Title I of the Americans with Disabilities Act of 1990 ("ADA") prohibits private employers from discriminating against qualified individuals with disabilities. 42 U.S.C. § 12112(a). In addition, Section 12117(a) requires that the powers, remedies, and procedures set forth in Title VII (specifically, 42 U.S.C. §§ 2000e-4, 2000e-5, 2000e-6, 2000e-8, and 2000e-9) apply to ADA claims. This includes the requirement under 42 U.S.C. § 2000e-5(f)(1) of bringing suit within 90 days of the EEOC notice.
After receipt of the EEOC's final action, a complainant has 90 days to file an action with an appropriate court, and failure to file within 90 days bars the action, unless the complainant can establish a basis for equitable tolling or equitable estoppel.Baldwin County Welcome Center v. Brown, 466 U.S. 147, 149-50 (1984); Lyons v. Potter, 521 F.3d 981, 983 (8th Cir. 2008); Hill v. John Chezik Imports, 869 F.2d 1122, 1124 (8th Cir. 1989).
In this case, the EEOC issued its Dismissal and Notice of Rights on May 27, 2009 and sent it to Rev. Joe. Plaintiff apparently received the Dismissal and Notice of Rights on June 4, 2009. In his Answer (Doc. 23), Rev. Joe argues that he received the Dismissal and Notice of Rights on June 13, 2010. In support, he attached as Exhibit 2 to his Answer a copy of an envelope stamped "Final Notice," with the date "6-13" handwritten on it. Although the envelope is not properly authenticated by affidavit, assuming arguendo that receipt occurred on June 13, 2009, the deadline for filing this action would have been Friday, September 11, 2009, which was two days before the Complaint was faxed to the Clerk of Court and 13 days before the Complaint was filed by the Clerk of Court. Because Rev. Joe filed this action more than 90 days after receipt of the EEOC's final action and has not asserted that equitable tolling or equitable estoppel should apply to his claim, his federal claims are barred.
Rev. Joe called his Response to Defendant's Motion to Dismiss, or, in the Alternative, Motion for Summary Judgment an "Answer."

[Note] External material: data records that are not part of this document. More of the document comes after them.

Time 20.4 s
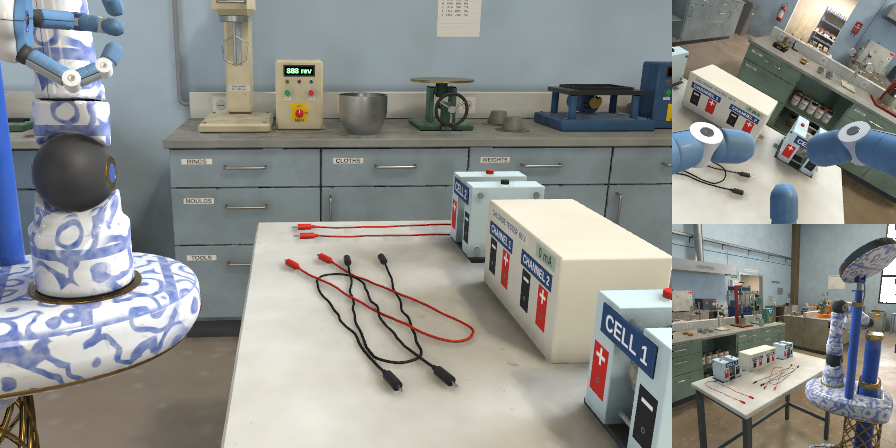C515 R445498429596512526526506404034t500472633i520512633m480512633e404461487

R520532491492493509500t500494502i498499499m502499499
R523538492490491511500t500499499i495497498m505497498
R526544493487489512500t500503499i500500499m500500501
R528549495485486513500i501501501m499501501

Based on the above two sections, it is not necessary for the Court to reach the issue of whether a cause of action exists against the individual-named Defendants. However, with respect to Defendants Frederick, Hansen, Raysby, and Maxwell, no cause of action exists under Title VII of the Civil Rights Act against an individual co-worker — including a supervisor — who is not an "employer." Bales v. Wal-Mart Stores, Inc., 143 F.3d 1103, 1111 (8th Cir. 1998) ("Our Court quite recently has squarely held that supervisors may not be held individually liable under Title VII."); Lenhardt v. Basic Inst. of Tech., Inc. 55 F.3d 377, 381 (8th Cir. 1995) ("Every circuit that has considered the issue ultimately has concluded that an employee, even one possessing supervisory authority, is not an employer upon whom liability can be imposed under Title VII." None of the individual Defendants are alleged to be Rev. Joe's "employer."
IV. CONCLUSION
Because Plaintiff failed to exhaust administrative remedies on any state law claims, and any federal law claims are time-barred, it is hereby
ORDERED that Defendants' Motion for Summary Judgment (Doc. 7) is granted.